I have a small question I hope someone could elucidate me on. I have 12 samples of ONT from my species and I'm going to use them to improve the annotation of the genome.
I concatenated all the reads into a big file (all_reads.fastq) and I´m currently doing an alignment with minimap2. My code is as follows
minimap2 -k 14 -I 1000G -d cro_v2_asm.mmi cro_v2_asm.fasta minimap2 -t 8 -ax splice cro_v2_asm.mmi all_reads_nano.fastq > all_reads.sam
I have used minimap before, but only to align single files or to compare transcripts databases.
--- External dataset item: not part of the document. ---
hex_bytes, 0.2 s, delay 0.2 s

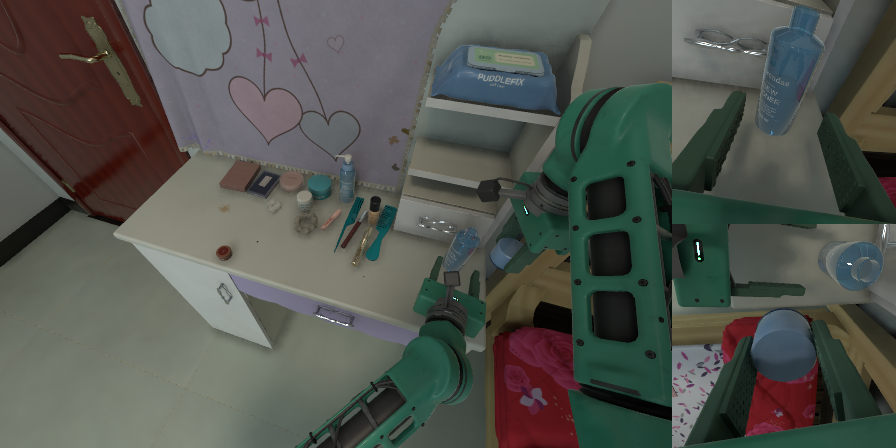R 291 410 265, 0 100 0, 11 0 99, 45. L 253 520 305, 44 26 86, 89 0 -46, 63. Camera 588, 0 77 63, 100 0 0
My output is like so:
[WARNING] Indexing parameters (-k, -w or -H) overridden by parameters used in the prebuilt index. [M::main::0.990*1.00] loaded/built the index for 2090 target sequence(s) [M::mm_mapopt_update::1.323*1.00] mid_occ = 477 [M::mm_idx_stat] kmer size: 14; skip: 10; is_hpc: 0; #seq: 2090 [M::mm_idx_stat::1.517*1.00] distinct minimizers: 21032401 (46.44% are singletons); average occurrences: 4.535; average spacing: 5.673 [M::worker_pipeline::667.809*7.91] mapped 926625 sequences [M::worker_pipeline::1358.631*7.93] mapped 1054148 sequences [M::worker_pipeline::1946.186*7.93] mapped 979868 sequences [M::worker_pipeline::2521.346*7.94] mapped 990987 sequences [M::worker_pipeline::3107.039*7.94] mapped 953722 sequences [M::worker_pipeline::3740.257*7.94] mapped 976724 sequences [M::worker_pipeline::4417.527*7.94] mapped 1133642 sequences [M::worker_pipeline::5062.460*7.94] mapped 1034305 sequences [M::worker_pipeline::5811.450*7.94] mapped 1164408 sequences [M::worker_pipeline::6558.900*7.94] mapped 1139990 sequences [M::worker_pipeline::6861.026*7.94] mapped 477750 sequences [M::main] Version: 2.15-r905 [M::main] CMD: minimap2 -t 8 -ax splice genome_illumina_annot/cro_v2_asm.mmi 01_filtering/after_trim/all_reads_nano.fastq [M::main] Real time: 6861.119 sec; CPU: 54470.448 sec; Peak RSS: 8.451 GB
As you can see it seems that minimap2 is mapping fractions of the input file at a time, probably due to memory.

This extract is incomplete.